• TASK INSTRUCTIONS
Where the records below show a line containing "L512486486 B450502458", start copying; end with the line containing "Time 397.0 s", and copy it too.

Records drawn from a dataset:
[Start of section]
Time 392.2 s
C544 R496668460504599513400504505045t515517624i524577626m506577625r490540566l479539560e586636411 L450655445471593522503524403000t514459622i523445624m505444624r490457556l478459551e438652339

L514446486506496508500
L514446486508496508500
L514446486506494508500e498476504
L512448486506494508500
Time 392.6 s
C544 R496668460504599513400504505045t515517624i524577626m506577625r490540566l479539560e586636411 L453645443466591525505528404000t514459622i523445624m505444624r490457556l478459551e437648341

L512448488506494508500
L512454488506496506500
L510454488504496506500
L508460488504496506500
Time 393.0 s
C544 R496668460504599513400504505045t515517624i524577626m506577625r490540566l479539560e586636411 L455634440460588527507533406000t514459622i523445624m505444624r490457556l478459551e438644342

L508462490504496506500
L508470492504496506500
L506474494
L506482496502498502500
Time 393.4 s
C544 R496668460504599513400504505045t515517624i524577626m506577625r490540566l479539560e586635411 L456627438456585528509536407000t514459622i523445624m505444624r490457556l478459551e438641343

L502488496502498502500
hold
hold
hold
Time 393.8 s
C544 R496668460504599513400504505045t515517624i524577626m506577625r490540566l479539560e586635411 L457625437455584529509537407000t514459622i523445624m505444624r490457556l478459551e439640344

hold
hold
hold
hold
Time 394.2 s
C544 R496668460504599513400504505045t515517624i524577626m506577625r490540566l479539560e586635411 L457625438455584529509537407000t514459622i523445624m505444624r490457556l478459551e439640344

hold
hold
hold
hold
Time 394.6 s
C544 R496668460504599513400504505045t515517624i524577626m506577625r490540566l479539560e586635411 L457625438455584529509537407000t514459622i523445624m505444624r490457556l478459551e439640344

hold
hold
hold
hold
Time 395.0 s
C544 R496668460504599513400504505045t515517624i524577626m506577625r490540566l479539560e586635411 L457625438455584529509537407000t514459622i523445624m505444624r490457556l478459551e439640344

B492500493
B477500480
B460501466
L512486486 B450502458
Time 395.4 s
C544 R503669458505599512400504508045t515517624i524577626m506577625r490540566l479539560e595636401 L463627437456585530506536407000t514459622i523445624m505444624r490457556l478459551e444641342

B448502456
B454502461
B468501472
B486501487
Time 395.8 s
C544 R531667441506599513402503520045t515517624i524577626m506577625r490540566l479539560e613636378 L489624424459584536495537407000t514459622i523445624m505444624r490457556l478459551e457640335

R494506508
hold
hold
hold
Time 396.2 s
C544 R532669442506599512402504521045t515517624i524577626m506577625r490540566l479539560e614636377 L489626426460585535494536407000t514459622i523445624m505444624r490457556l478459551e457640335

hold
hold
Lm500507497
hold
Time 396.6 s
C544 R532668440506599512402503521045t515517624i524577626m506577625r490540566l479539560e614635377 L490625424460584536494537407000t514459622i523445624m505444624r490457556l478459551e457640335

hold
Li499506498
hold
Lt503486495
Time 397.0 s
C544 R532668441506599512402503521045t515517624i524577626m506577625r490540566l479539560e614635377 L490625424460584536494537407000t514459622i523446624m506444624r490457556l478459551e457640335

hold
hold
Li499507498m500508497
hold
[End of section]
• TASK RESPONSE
L512486486 B450502458
Time 395.4 s
C544 R503669458505599512400504508045t515517624i524577626m506577625r490540566l479539560e595636401 L463627437456585530506536407000t514459622i523445624m505444624r490457556l478459551e444641342

B448502456
B454502461
B468501472
B486501487
Time 395.8 s
C544 R531667441506599513402503520045t515517624i524577626m506577625r490540566l479539560e613636378 L489624424459584536495537407000t514459622i523445624m505444624r490457556l478459551e457640335

R494506508
hold
hold
hold
Time 396.2 s
C544 R532669442506599512402504521045t515517624i524577626m506577625r490540566l479539560e614636377 L489626426460585535494536407000t514459622i523445624m505444624r490457556l478459551e457640335

hold
hold
Lm500507497
hold
Time 396.6 s
C544 R532668440506599512402503521045t515517624i524577626m506577625r490540566l479539560e614635377 L490625424460584536494537407000t514459622i523445624m505444624r490457556l478459551e457640335

hold
Li499506498
hold
Lt503486495
Time 397.0 s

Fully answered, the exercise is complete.